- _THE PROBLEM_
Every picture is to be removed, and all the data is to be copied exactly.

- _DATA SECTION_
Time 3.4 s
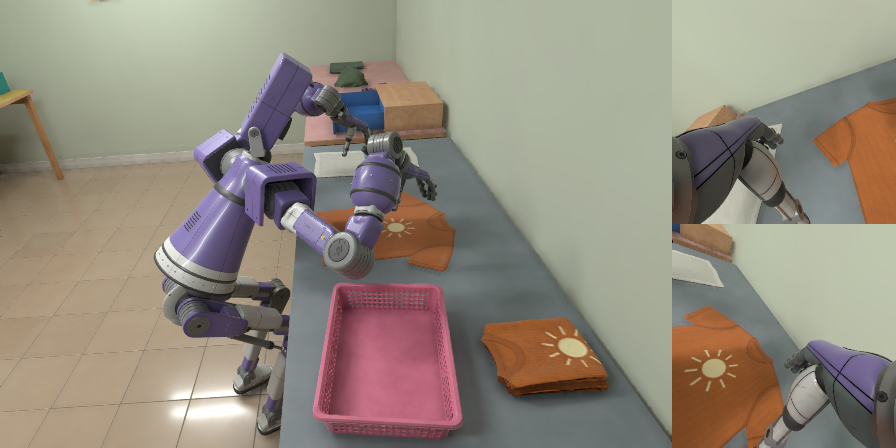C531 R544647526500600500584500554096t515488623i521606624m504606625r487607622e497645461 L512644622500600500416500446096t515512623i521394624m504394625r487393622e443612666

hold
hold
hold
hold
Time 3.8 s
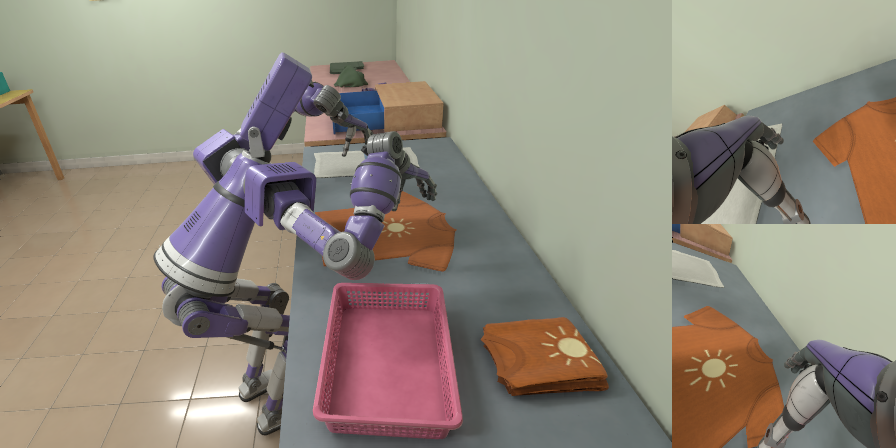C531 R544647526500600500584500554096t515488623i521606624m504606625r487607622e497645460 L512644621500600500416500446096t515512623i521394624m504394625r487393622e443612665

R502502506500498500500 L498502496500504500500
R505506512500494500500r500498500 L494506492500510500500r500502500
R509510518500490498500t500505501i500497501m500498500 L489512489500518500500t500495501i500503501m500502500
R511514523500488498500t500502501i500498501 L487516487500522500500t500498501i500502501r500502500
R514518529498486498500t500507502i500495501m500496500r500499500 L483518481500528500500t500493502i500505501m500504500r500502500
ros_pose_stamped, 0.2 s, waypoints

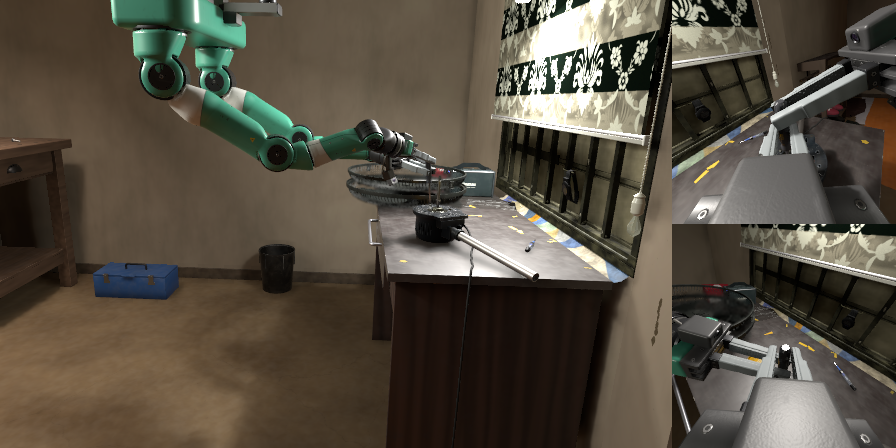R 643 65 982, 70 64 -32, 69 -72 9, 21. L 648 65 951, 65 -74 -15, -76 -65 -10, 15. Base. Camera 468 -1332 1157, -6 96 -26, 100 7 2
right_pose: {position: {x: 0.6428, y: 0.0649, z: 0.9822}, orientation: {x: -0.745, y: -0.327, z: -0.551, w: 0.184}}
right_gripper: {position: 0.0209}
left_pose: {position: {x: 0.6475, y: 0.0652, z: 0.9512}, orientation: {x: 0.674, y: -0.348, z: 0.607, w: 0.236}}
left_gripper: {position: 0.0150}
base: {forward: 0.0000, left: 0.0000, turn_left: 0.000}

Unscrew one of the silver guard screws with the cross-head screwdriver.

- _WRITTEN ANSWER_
Time 3.4 s
C531 R544647526500600500584500554096t515488623i521606624m504606625r487607622e497645461 L512644622500600500416500446096t515512623i521394624m504394625r487393622e443612666

hold
hold
hold
hold
Time 3.8 s
C531 R544647526500600500584500554096t515488623i521606624m504606625r487607622e497645460 L512644621500600500416500446096t515512623i521394624m504394625r487393622e443612665

R502502506500498500500 L498502496500504500500
R505506512500494500500r500498500 L494506492500510500500r500502500
R509510518500490498500t500505501i500497501m500498500 L489512489500518500500t500495501i500503501m500502500
R511514523500488498500t500502501i500498501 L487516487500522500500t500498501i500502501r500502500
R514518529498486498500t500507502i500495501m500496500r500499500 L483518481500528500500t500493502i500505501m500504500r500502500
ros_pose_stamped, 0.2 s, waypoints

R 643 65 982, 70 64 -32, 69 -72 9, 21. L 648 65 951, 65 -74 -15, -76 -65 -10, 15. Base. Camera 468 -1332 1157, -6 96 -26, 100 7 2
right_pose: {position: {x: 0.6428, y: 0.0649, z: 0.9822}, orientation: {x: -0.745, y: -0.327, z: -0.551, w: 0.184}}
right_gripper: {position: 0.0209}
left_pose: {position: {x: 0.6475, y: 0.0652, z: 0.9512}, orientation: {x: 0.674, y: -0.348, z: 0.607, w: 0.236}}
left_gripper: {position: 0.0150}
base: {forward: 0.0000, left: 0.0000, turn_left: 0.000}

Unscrew one of the silver guard screws with the cross-head screwdriver.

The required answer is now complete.